3. Start small: pick one area of your practice that takes up a lot of your time and start writing down information about how you manage that part of the operation. Share this work with your coach, custodian, tech vendor,
staff or other outsourcers so they can help make the process as effective as possible.
4. Read some examples of solid processes or gather more information about how to create them. It’s as easy as doing some Google searches such as “benefits of workflows and processes” or read “Good to Great”, “Raving Fan”, Six Sigma, Jack Welch, etc. Then do only one process or workflow, get a sense of how your staff and operation benefits from it and then start another one.
Remember that the Holy Grail is to create automated workflows so the technology is doing the work, not you or your staff. When you pay for a CRM system, it isn’t cheap to implement properly, but the fact is that if you use it to its full potential, it pays for itself and more by eliminating work. It’s a way to grow a business not so much by adding staff but by investing in and maximizing technology.
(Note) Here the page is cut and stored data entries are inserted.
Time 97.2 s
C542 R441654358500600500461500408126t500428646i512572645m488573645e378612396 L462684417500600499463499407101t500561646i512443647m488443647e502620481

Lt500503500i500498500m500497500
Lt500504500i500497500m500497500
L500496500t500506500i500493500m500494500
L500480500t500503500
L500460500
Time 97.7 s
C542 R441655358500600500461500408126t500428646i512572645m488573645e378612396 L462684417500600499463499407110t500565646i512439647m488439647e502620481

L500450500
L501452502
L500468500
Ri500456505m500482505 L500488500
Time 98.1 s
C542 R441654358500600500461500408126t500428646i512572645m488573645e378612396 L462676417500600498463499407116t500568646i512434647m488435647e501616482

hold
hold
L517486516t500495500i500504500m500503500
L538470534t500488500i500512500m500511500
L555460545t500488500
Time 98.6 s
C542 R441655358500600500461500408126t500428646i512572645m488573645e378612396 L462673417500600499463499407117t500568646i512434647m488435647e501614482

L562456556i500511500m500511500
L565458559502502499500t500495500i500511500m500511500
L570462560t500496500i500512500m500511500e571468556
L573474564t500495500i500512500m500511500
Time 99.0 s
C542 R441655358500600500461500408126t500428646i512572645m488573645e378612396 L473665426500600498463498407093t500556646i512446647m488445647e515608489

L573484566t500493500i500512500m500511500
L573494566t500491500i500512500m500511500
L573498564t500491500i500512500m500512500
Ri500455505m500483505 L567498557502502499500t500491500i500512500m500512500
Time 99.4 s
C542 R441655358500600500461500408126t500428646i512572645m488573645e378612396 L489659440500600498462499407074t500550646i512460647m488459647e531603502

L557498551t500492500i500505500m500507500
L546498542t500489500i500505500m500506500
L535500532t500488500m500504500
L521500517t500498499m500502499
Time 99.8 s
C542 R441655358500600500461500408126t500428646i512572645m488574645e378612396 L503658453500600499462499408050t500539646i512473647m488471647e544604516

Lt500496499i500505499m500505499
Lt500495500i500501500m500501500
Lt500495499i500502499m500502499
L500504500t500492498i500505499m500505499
Automated workflows save a financial advisor and financial advisory practice a significant amount of time and money. “When advisors can see what the underlying functionality of an automated workflow can save them, it adds so much efficiency that an advisor’s time is freed up to do what they really should be doing, which is meeting with clients, acquiring clients, developing strategies,” says Rowling CEO of Total Rebalance Expert and principal of Rowling & Associates LLP, a financial advisory firm. “Operational processes are taken care of automatically and in a mistake-proof way.”
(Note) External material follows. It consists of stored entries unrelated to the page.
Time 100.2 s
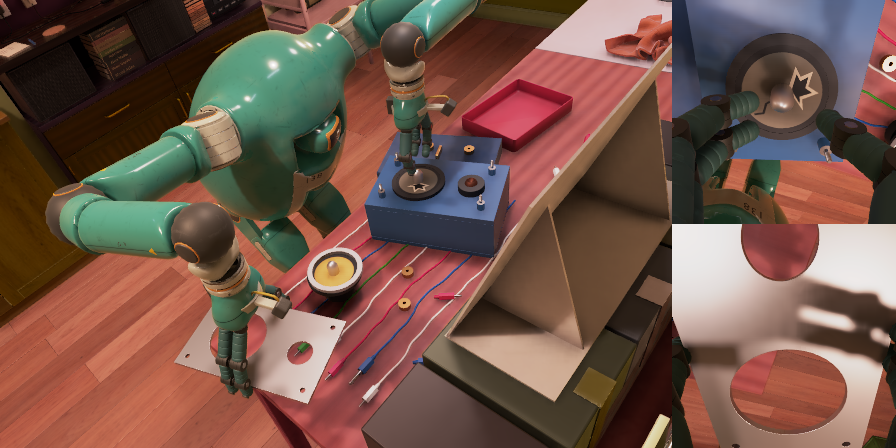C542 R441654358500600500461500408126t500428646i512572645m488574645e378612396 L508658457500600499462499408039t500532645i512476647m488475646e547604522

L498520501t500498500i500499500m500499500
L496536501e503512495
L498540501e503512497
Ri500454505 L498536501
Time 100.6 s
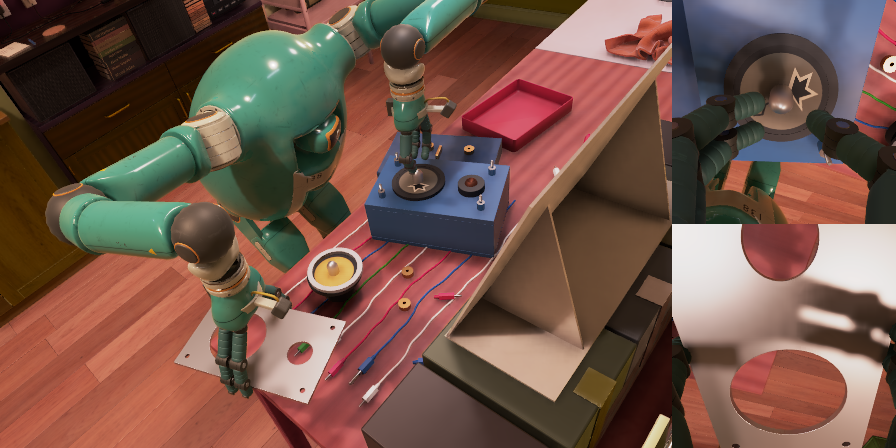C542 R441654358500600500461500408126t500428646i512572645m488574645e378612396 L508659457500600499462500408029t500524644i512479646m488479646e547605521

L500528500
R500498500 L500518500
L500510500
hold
If you implement processes, workflows and automated workflows properly, there is a shift in each member of your staff’s responsibilities, workload and possibly their job roles. Everyone should be working at their highest skill level. This ultimately means you have created a more efficient practice as it allows you, the CEO, to delegate the more technical, high skill work to the staff. Ultimately, by delegating this type of work you’ll save yourself time, which permits you to refocus your energy on your core competencies, whether it is working only with your top clients, networking, or leaving work at a more reasonable hour. Also, it’s important to understand that technology and process improvements, like any other worthy asset, requires a constant reinvestment to realize its full potential. Whether you realize it or not, you always have a choice as to how the work gets done: investing in technology, processes and outsourcers or staff. While operations improvements -- process/workflows -- have their own hassles, so does an investment in onsite staff that have no processes to guide them – there is management time, the emotional component, benefits and other issues. Process within the technology, when done right, will save time and headaches, let you delegate work to the higher-skilled staff so you can focus on client development.
Our Final Word
Processes, workflows and especially automated workflows are becoming increasingly important to scaling a financial advisory practice and increasing profitability. By investing in technology and implementation your practice can be more profitable, less labor intensive, and altogether more rewarding and enjoyable for everyone including your clients. So now that
you have solutions available within your staff, vendors, custodians, and outsourcers, you can implement and get back to enjoying and helping people navigate their finances and reaching their goals.